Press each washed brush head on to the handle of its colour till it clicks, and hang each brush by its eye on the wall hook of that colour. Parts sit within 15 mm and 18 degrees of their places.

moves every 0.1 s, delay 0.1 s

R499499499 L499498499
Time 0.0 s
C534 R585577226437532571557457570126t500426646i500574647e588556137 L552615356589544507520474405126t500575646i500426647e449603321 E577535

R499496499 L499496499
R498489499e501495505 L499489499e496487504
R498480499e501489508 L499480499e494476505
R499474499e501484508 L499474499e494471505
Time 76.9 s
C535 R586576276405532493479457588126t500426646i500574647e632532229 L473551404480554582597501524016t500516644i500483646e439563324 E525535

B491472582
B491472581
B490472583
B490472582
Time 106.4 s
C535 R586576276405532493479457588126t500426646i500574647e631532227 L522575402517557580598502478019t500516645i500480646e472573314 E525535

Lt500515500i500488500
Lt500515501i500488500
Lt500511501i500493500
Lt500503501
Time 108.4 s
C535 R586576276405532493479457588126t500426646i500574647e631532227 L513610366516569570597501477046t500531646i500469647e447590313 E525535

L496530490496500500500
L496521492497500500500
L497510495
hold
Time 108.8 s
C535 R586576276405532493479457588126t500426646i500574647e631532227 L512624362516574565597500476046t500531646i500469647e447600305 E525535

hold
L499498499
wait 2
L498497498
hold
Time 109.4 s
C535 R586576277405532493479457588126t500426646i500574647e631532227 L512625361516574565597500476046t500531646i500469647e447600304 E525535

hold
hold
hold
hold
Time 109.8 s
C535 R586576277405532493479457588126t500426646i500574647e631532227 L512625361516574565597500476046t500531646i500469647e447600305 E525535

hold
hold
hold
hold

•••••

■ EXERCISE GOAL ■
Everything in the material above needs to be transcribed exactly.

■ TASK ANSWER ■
Press each washed brush head on to the handle of its colour till it clicks, and hang each brush by its eye on the wall hook of that colour. Parts sit within 15 mm and 18 degrees of their places.

moves every 0.1 s, delay 0.1 s

R499499499 L499498499
Time 0.0 s
C534 R585577226437532571557457570126t500426646i500574647e588556137 L552615356589544507520474405126t500575646i500426647e449603321 E577535

R499496499 L499496499
R498489499e501495505 L499489499e496487504
R498480499e501489508 L499480499e494476505
R499474499e501484508 L499474499e494471505
Time 76.9 s
C535 R586576276405532493479457588126t500426646i500574647e632532229 L473551404480554582597501524016t500516644i500483646e439563324 E525535

B491472582
B491472581
B490472583
B490472582
Time 106.4 s
C535 R586576276405532493479457588126t500426646i500574647e631532227 L522575402517557580598502478019t500516645i500480646e472573314 E525535

Lt500515500i500488500
Lt500515501i500488500
Lt500511501i500493500
Lt500503501
Time 108.4 s
C535 R586576276405532493479457588126t500426646i500574647e631532227 L513610366516569570597501477046t500531646i500469647e447590313 E525535

L496530490496500500500
L496521492497500500500
L497510495
hold
Time 108.8 s
C535 R586576276405532493479457588126t500426646i500574647e631532227 L512624362516574565597500476046t500531646i500469647e447600305 E525535

hold
L499498499
wait 2
L498497498
hold
Time 109.4 s
C535 R586576277405532493479457588126t500426646i500574647e631532227 L512625361516574565597500476046t500531646i500469647e447600304 E525535

hold
hold
hold
hold
Time 109.8 s
C535 R586576277405532493479457588126t500426646i500574647e631532227 L512625361516574565597500476046t500531646i500469647e447600305 E525535

hold
hold
hold
hold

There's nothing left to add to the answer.